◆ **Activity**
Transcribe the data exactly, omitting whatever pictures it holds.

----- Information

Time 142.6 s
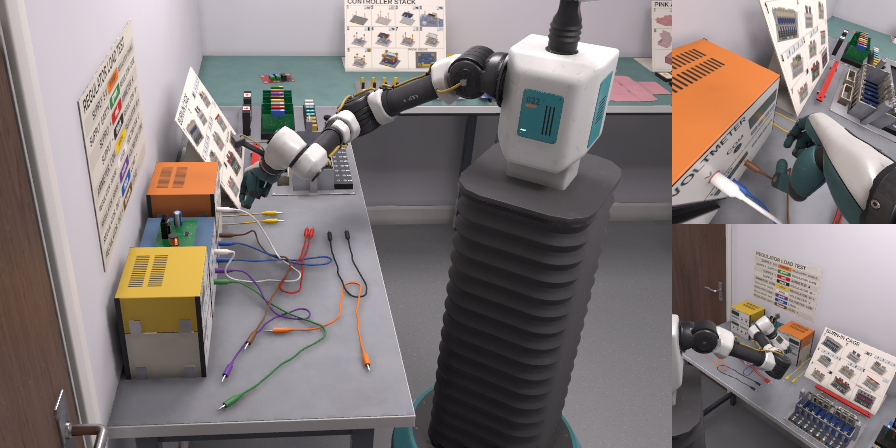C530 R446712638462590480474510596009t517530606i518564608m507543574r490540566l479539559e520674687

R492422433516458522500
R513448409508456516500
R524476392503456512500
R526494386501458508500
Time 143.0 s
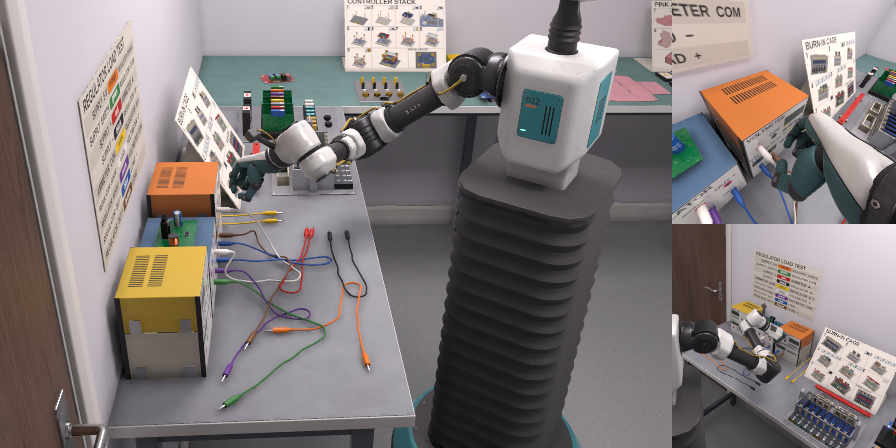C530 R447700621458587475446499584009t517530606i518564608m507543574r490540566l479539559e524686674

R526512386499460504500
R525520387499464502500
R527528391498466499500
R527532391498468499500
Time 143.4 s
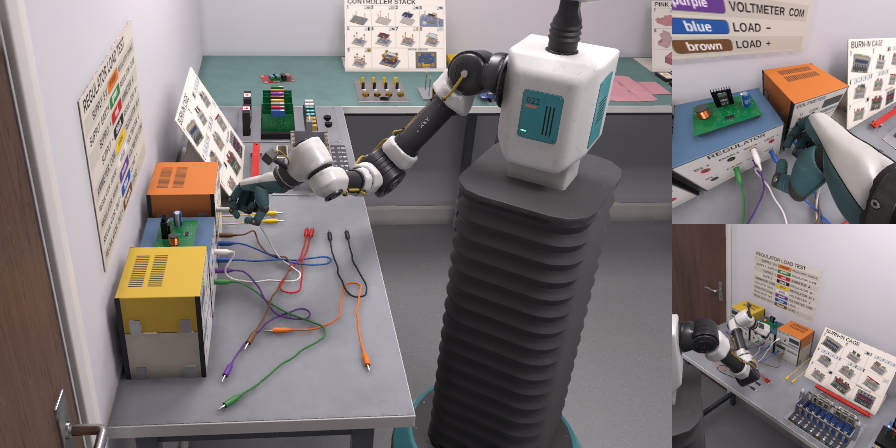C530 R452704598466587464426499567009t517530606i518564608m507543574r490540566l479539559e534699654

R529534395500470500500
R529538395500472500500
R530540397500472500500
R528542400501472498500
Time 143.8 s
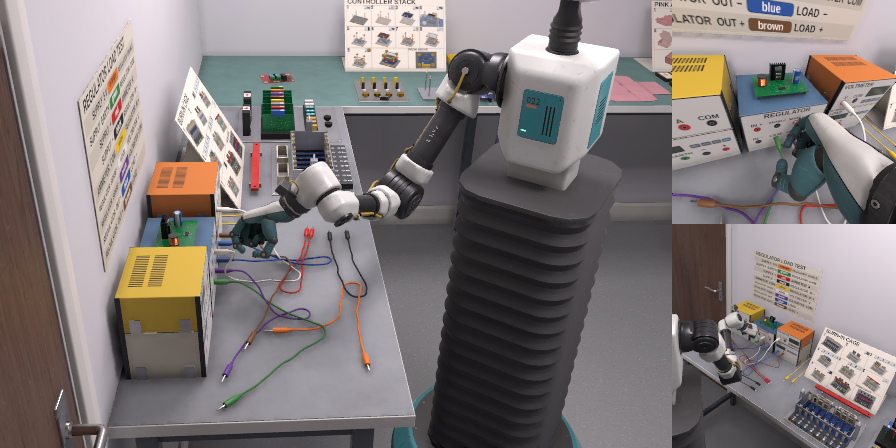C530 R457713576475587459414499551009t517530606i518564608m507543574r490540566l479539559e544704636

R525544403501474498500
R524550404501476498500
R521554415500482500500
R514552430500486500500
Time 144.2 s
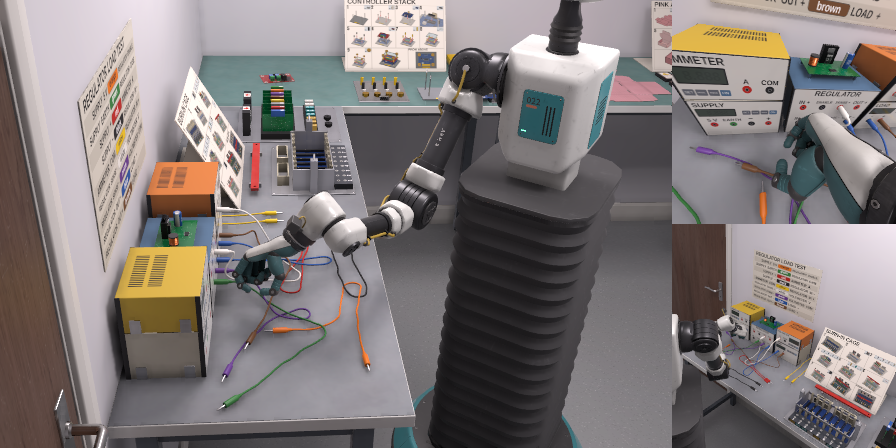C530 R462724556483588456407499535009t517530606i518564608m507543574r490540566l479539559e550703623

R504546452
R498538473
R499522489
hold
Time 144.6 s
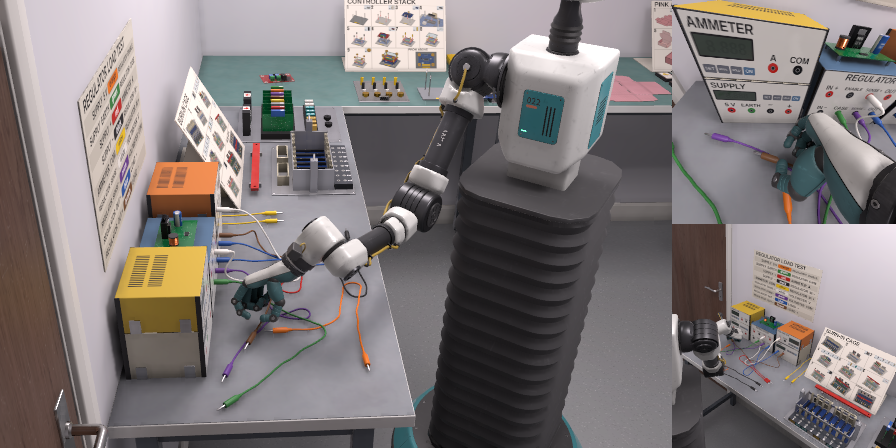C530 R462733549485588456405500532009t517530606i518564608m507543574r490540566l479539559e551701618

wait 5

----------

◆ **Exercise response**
Time 142.6 s
C530 R446712638462590480474510596009t517530606i518564608m507543574r490540566l479539559e520674687

R492422433516458522500
R513448409508456516500
R524476392503456512500
R526494386501458508500
Time 143.0 s
C530 R447700621458587475446499584009t517530606i518564608m507543574r490540566l479539559e524686674

R526512386499460504500
R525520387499464502500
R527528391498466499500
R527532391498468499500
Time 143.4 s
C530 R452704598466587464426499567009t517530606i518564608m507543574r490540566l479539559e534699654

R529534395500470500500
R529538395500472500500
R530540397500472500500
R528542400501472498500
Time 143.8 s
C530 R457713576475587459414499551009t517530606i518564608m507543574r490540566l479539559e544704636

R525544403501474498500
R524550404501476498500
R521554415500482500500
R514552430500486500500
Time 144.2 s
C530 R462724556483588456407499535009t517530606i518564608m507543574r490540566l479539559e550703623

R504546452
R498538473
R499522489
hold
Time 144.6 s
C530 R462733549485588456405500532009t517530606i518564608m507543574r490540566l479539559e551701618

wait 5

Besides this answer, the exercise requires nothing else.